What future do you imagine for Afghanistan? What future do you hope for?
I hope the government changes. I feel sorry for my people and I often cry, just as I do now for them, because I can’t forget my nation. I fought a lot: I was an activist; I also chose a job promoting the education of Afghan girls; I dedicated myself to politics to support the women of my country; I lost a son and I also risked my life to fight this system. Now that I’m in Italy, I’m happy to be safe and protected, but I can’t help the people of my country. So I live half a life: half my heart is here with my family, the other half remained in Afghanistan. I spend many sleepless nights thanking God for bringing me together with my children and grandchildren here in Italy and praying for my people that they may find peace and justice as soon as possible. In fact, Italy has given me this great opportunity to live here with my family, but there are many people who haven’t had this fortune. Many people remained there to face hell. Until the government changes, it will not be possible for me to return to Afghanistan.
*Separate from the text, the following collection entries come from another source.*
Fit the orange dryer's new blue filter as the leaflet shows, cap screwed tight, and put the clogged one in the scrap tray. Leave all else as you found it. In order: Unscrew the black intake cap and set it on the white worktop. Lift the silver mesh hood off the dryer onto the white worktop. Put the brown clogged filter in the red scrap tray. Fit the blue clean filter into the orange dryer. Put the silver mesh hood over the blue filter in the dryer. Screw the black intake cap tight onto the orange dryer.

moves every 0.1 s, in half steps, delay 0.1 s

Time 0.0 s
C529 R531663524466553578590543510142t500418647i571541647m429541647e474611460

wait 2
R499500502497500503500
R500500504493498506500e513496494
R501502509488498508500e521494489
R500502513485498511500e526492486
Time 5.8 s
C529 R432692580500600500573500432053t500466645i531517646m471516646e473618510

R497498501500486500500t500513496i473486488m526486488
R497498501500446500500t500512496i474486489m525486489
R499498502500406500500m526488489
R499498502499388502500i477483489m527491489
In fact, this government wants to silence me and every other person who opposes it. But I can’t keep silent in the face of certain injustices, so I could never go back to these conditions, because I would risk my life. If, however, something were to change, then I might even think about returning to my beloved country.

What message do you want to give to readers?
First of all I want to tell all readers that we Afghans do not want this situation. We do not recognize the Taliban or their government. So when you think about Afghanistan, think that there is a big intellectual gap between the Taliban and the Afghan people. My compatriots and I just want human rights to be recognized in our country and for our daughters to have the right to work. Please don’t leave the Afghan people alone.
Finally, I want to thank the Italian government and the Italian people. You are a great country! Here I received a warm welcome and in about two years I met many good and supportive people, some of whom are also here in Grottammare. In particular I would like to thank the Mayor of the city and all the operators of the SAI project in Grottammare who allowed me to reunite with my family and also my good friend Lucia who has always been close to me.

Massimiliano Binari, coordinator of the SAI (Reception and Integration System) project, contacted and informed of Mrs. Hosai Andar’s thanks, states: “It was a network work between institutional bodies and third sector associations. The Municipality of Grottammare, in the person of the Mayor Enrico Piergallini, wrote a letter to Minister Di Maio recounting the whole story and asking him to do everything in his power to reunite Hosai with his family. The Ama Aquilone Cooperative also played an important role in this affair, making as guarantor for the reception of the ten family members who arrived later.Finally, I cannot fail to mention Mrs. Lucia Mieli and all our SAI operators who took this story to heart and did their utmost personally to welcome Hosai with affection and friendship. meet generous hearts, even projects that seem impossible find a way to come true.”